To run tests in batch there are two commands, the first one covering a limited but most relevant selection of browsers.
$ npm run browserstack
$ npm run browserstack:full
Both commands require you to have your Browserstack credentials ready. You can find them here.
To test with only a specific browser, do this:
$ ENV_USER=your-browserstack-user ENV_KEY=your-browserstack-key ./node_modules/.bin/nightwatch -c etc/nightwatch.remote.conf.js -e ff52
The -e parameter should contain the id of the test setting to launch with. In this case ff52. For all available test settings check the objects inside the file etc/nightwatch.remote.config.js
You can run the tests on your local http://localhost:8080/ in different browsers using BrowserStack.

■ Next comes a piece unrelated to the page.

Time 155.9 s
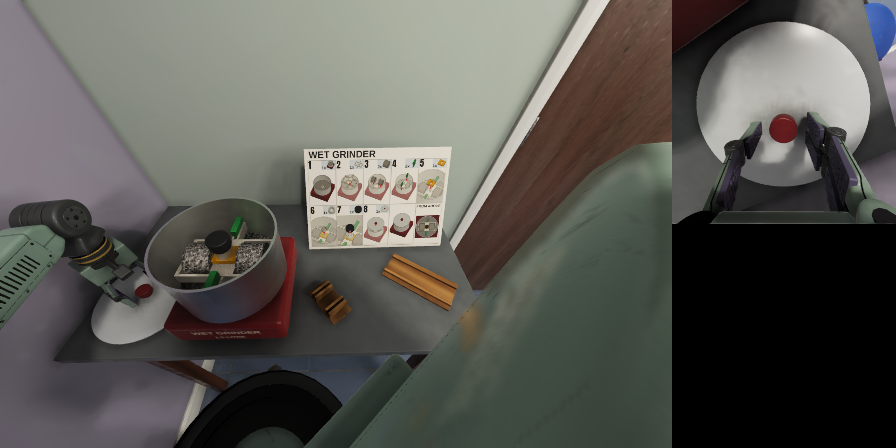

To do this, download (BrowserStackLocal)[https://www.browserstack.com/local-testing], install and run the application. Create a build with npm run build and start the server with npm start. Finally, get your browserstack credentials and run (for chrome57):
$ ENV_USER=your-browserstack-user ENV_KEY=your-browserstack-key ./node_modules/.bin/nightwatch -c etc/nightwatch.localhost-remote.conf.js -e chrome57
For possible test settings see above section.
To run tests in batch trigger this command:
$ npm run browserstack:remote-localhost
npm run build:release creates an app version that loads its parts from oil.axelspringer.com/release/*.min.js
The releases are build with a bash script via ./release.sh.
This should be used in production.
NODE_DEBUG=oil-debug npm run ...
We are using AsciiDoc to create and edit the documentation. You can find the sources und docs/ and can create the HTML (dist/docs) with npm run build:docs.
see the releases section.
oil.js is freely distributable under the terms of the GPL v2.0.